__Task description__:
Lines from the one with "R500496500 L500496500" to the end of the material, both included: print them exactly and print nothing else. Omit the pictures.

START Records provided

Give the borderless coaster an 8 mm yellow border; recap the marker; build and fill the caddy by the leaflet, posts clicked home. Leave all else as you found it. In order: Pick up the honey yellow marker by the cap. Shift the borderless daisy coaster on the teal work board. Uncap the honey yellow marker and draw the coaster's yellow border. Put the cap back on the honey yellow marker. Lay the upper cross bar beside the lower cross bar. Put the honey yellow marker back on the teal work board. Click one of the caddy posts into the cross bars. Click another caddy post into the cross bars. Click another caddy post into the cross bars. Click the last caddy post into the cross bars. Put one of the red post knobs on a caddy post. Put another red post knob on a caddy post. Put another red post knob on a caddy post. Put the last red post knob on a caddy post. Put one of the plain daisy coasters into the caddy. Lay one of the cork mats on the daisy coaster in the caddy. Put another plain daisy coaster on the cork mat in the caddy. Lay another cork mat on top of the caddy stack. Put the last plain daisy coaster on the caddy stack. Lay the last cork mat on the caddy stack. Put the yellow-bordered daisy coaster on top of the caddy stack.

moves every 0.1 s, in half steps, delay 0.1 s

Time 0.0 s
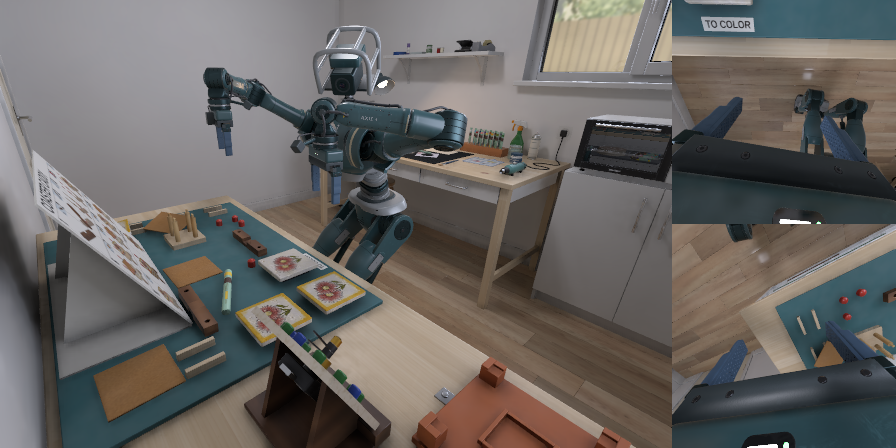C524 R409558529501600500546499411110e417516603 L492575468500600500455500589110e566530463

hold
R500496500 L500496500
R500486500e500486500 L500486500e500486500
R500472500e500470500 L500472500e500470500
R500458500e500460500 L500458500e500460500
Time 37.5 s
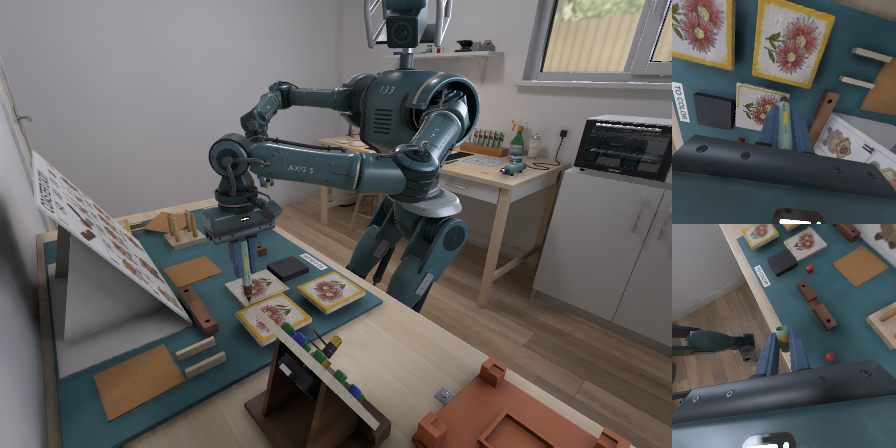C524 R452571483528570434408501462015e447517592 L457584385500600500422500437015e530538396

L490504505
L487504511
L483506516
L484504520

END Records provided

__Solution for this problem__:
R500496500 L500496500
R500486500e500486500 L500486500e500486500
R500472500e500470500 L500472500e500470500
R500458500e500460500 L500458500e500460500
Time 37.5 s
C524 R452571483528570434408501462015e447517592 L457584385500600500422500437015e530538396

L490504505
L487504511
L483506516
L484504520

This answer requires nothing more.